L’histoire remonte à 1902, dans le village Nebolen, arrondissement de Ndikiniméki, département du Mbam et Inoubou, région du Centre. Après la mort de son père, Maniben Tombi, devient chef du village et constitue une armée aux pouvoirs mystiques, qui inflige une défaite cuisante aux troupes allemandes. Le capitaine allemand Hans Dominik emploie alors une ruse et parvient à capturer Maniben Tombi, avec la complicité de son épouse.

Au moment où il est conduit en prison, il indique à son épouse en langue Banen : «Je reviendrai. Ne ferme pas la porte de la maison». Le chef Maniben Tombi est transféré à la prison de Bonanjo à Douala, où il refuse de s’alimenter.
Maniben Tombi qui rugit dans sa cellule comme un lion, exige plutôt une tête humaine comme repas. Le capitaine Hans Dominik, décide donc de transférer ce prisonnier dangereux, en Allemagne. Mais à peine, il aperçoit la mer, Maniben Tombi, s’enfuit. Les soldats allemands qui sont à ses trousses, ouvrent le feu et Maniben Tombi se transforme en lion noir et s’échappe. Quelques temps plus tard, dans son village, une pluie diluvienne, accompagnée d’une tempête survient. L’épouse de Maniben Tombi, barricade alors la porte. Or lorsque le lion noir, revient à son domicile comme il l’avait annoncé, il ne parvient pas y accéder à son domicile, la porte étant fermée.
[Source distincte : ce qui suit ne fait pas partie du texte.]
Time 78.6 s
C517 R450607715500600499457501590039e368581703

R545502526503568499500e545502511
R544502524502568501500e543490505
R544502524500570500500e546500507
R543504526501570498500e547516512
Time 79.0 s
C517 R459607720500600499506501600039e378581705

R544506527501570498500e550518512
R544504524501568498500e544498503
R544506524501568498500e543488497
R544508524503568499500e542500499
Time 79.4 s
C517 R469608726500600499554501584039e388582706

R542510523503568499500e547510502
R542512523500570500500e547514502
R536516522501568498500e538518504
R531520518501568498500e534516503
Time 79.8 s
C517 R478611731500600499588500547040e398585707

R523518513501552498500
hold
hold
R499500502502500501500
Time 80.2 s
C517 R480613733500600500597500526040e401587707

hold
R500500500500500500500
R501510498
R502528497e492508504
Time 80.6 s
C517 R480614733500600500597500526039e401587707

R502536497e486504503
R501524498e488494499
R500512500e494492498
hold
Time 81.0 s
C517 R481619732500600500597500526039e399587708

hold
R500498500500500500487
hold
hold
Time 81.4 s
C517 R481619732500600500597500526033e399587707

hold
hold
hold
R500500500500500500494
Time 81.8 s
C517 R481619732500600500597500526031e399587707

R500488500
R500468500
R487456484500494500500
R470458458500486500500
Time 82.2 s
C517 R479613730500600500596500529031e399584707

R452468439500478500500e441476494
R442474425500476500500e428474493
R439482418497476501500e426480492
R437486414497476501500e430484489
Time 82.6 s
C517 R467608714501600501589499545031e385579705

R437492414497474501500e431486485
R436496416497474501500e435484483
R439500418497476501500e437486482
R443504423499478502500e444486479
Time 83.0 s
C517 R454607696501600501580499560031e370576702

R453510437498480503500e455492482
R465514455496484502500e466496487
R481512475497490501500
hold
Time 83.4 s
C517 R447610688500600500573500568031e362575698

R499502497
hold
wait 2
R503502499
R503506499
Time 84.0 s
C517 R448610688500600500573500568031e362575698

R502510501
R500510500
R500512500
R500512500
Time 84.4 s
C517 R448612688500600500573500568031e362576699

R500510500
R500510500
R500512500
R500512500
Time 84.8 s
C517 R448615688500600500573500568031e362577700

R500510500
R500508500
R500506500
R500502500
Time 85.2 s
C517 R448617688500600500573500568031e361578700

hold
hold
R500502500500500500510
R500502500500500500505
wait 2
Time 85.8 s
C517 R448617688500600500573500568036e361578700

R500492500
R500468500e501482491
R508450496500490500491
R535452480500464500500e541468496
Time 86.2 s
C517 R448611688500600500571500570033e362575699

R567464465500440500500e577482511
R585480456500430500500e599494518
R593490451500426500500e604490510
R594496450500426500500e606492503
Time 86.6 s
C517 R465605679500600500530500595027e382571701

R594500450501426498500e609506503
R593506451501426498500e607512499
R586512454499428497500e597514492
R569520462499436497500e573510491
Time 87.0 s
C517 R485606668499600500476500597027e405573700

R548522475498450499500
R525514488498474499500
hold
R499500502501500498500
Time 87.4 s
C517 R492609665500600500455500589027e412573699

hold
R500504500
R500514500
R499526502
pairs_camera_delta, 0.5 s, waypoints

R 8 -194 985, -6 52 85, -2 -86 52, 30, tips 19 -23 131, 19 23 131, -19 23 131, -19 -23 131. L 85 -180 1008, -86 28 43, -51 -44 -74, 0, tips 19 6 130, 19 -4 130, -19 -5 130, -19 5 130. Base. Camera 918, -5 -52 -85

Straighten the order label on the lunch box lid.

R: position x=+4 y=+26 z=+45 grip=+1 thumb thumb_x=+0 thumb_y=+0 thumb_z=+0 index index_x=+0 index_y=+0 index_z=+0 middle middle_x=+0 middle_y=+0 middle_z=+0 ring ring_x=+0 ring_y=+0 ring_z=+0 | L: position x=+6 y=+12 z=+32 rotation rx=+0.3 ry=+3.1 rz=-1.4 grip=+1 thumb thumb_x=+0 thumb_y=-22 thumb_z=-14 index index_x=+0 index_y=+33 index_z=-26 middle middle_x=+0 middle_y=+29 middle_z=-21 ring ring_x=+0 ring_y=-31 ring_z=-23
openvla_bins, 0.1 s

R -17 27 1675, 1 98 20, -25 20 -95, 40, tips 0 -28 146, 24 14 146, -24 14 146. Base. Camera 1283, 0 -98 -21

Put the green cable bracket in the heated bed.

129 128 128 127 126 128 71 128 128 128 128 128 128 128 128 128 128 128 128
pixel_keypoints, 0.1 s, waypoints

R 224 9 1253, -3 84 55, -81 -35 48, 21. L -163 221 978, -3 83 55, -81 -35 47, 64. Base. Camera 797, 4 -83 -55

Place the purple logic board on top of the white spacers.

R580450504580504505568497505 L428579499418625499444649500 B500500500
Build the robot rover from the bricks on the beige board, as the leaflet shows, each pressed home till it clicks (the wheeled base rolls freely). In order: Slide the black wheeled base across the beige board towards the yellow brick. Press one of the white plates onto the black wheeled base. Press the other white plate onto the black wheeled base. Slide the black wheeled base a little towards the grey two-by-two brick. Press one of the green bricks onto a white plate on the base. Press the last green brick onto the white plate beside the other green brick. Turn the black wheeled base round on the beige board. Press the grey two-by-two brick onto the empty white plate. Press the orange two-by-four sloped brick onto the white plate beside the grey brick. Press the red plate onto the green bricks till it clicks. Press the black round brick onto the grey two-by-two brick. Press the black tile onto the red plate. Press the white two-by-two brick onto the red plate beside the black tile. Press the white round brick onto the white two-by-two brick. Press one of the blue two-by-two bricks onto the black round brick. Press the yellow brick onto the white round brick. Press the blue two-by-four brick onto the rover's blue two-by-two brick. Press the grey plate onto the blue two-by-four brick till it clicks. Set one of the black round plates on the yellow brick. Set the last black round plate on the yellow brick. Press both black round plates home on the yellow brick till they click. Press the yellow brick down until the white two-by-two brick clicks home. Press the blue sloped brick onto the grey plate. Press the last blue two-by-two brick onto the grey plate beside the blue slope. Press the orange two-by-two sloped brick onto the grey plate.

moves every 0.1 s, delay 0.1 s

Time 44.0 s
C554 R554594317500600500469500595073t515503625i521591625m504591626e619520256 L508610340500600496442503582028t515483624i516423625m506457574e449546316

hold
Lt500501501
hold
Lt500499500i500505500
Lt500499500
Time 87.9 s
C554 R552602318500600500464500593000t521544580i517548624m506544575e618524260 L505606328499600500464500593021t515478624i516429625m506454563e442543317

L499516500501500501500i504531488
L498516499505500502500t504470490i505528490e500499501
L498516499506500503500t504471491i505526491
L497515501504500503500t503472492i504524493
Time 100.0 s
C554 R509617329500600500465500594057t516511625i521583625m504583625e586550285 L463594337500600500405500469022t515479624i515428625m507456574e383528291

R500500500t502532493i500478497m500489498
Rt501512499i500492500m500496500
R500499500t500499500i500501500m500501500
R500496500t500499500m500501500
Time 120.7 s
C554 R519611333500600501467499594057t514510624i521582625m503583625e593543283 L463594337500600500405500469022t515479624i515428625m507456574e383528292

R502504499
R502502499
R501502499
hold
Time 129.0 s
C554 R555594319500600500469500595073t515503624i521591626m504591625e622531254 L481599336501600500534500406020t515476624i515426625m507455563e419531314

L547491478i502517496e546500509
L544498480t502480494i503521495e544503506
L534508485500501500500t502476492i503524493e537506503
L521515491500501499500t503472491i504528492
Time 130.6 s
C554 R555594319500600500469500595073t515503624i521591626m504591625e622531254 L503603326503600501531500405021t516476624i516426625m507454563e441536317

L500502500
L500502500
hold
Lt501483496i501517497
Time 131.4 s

Maniben Tombi, se réfugie alors dans en forêt.

Le conte se termine pendant la décennie 70, au cours d’une discussion, entre l’ancien chef de l’Etat, Ahmadou Ahidjo et son épouse. Cette dernière, lui conte le récit précédent et lui suggère de baptiser l’équipe nationale de football du Cameroun, «Lion indomptable», en référence au «Lion noir» Banen. Ce qui fit le cas selon la pièce. Une salve d’applaudissements surgit alors, de la salle, où un maigre public, assistait à la représentation théâtrale au centre culturel français de Douala.

Sango, l’acteur qui incarnait le chef Maniben Tombi dans la pièce, a particulièrement été applaudi par le public pour sa maîtrise de la langue Banen, bien qu’ayant un père Douala. «Ce spectacle a été créé en six mois. Mais nous l’avons véritablement réalisé pendant 16 jours. Nous avons mis en pratique une restitution d’écriture de la jeune Pamela Banimbeck Koube», explique le metteur en scène Jonas Inbom. Comme l’acteur principal, les autres membres de la troupe, sont issus de diverses régions du Cameroun.